Solar energy systems are likely ineligible for the recent property tax exemption made available to “eligible manufacturing property” because “eligible manufacturing personal property” specifically excludes “personal property used in the generation, transmission, or distribution of electricity for sale” (MCL 211.9m(7)(c)). However, there are still tax advantages to categorization as industrial personal property. Under MCL 380.1211, industrial personal property is exempt from the 18 mills permitted to be levied for school operating purposes. Generally, industrial personal property is also exempt from the 6 mill state education tax levied by MCL 211.903. (As of December 31, 2011, MCL 211.903 provides that turbines powered by gas, steam, nuclear energy, coal or oil for the generation of electricity remain subject to the 6 mill state education tax. However, this provision is notably silent regarding wind turbines, and there is no indication that electrical generation by solar energy would not be similarly exempt.)
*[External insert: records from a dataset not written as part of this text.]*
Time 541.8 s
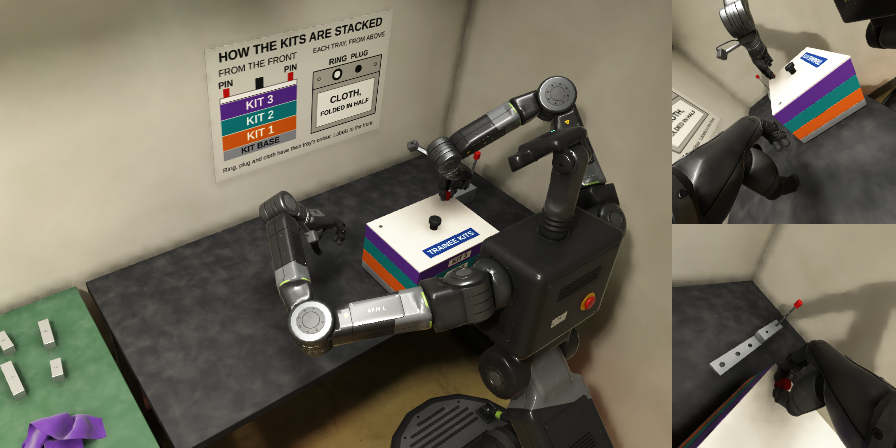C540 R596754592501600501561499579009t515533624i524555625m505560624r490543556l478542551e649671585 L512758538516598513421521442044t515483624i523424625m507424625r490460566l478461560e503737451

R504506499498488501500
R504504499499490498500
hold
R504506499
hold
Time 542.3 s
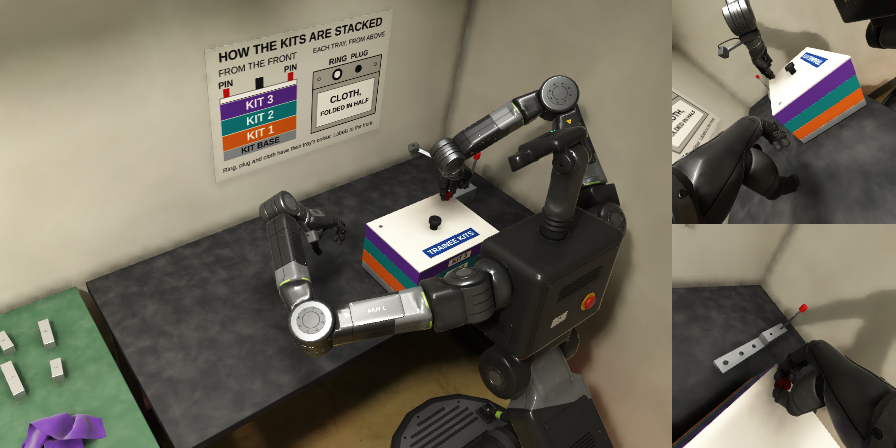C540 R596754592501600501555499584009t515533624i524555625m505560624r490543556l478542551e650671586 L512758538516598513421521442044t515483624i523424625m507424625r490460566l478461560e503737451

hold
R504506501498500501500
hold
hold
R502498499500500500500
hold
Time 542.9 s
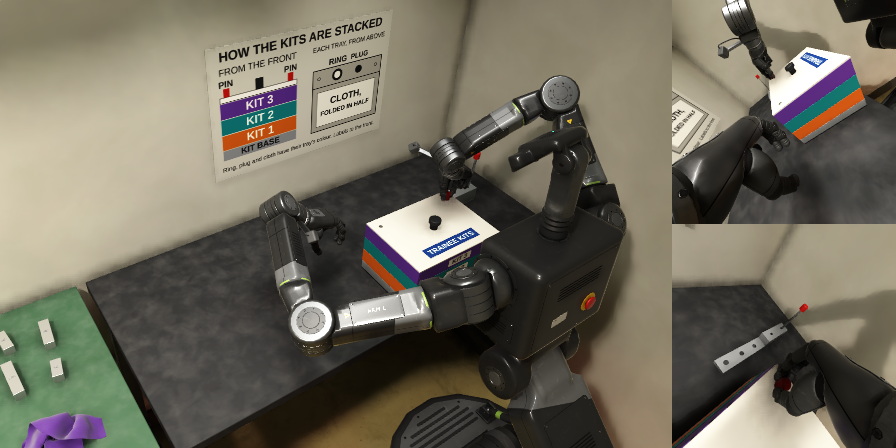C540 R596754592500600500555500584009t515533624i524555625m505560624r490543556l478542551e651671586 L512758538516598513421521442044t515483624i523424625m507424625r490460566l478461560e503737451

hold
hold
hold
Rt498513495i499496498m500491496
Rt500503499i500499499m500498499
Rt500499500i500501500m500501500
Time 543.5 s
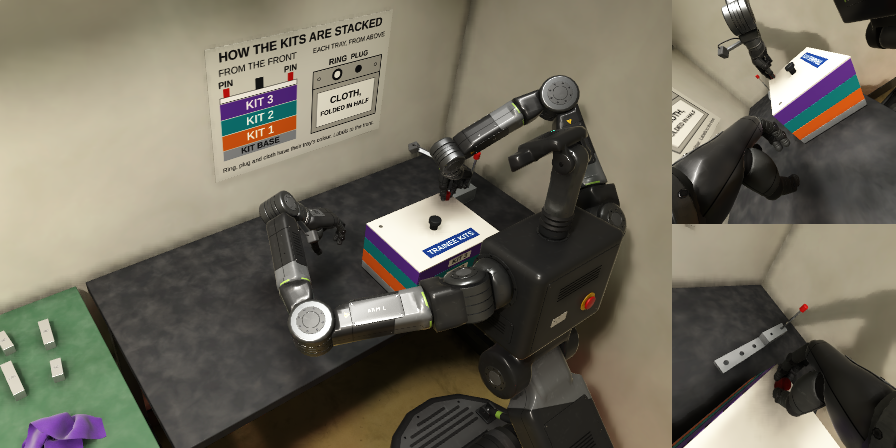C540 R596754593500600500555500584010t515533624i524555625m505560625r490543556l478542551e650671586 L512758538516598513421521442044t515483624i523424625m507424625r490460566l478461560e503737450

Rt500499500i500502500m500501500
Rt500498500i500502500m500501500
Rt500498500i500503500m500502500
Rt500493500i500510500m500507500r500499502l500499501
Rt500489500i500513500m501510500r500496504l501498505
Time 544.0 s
While the language of the General Property Tax Act has not yet been updated to provide solar energy systems with the clear categorization afforded to wind energy systems, the growing popularity of solar energy systems may eventually warrant a place in the definition of “personal property.” Until that time, however, a careful review of the existing statute, analogous property, and previously published guidance are likely to provide the most comprehensive basis for assessing the taxability of solar energy systems.
The author wishes to thank Mr. Sam Field, of Helios Solar LLC, for sharing his expertise in this area.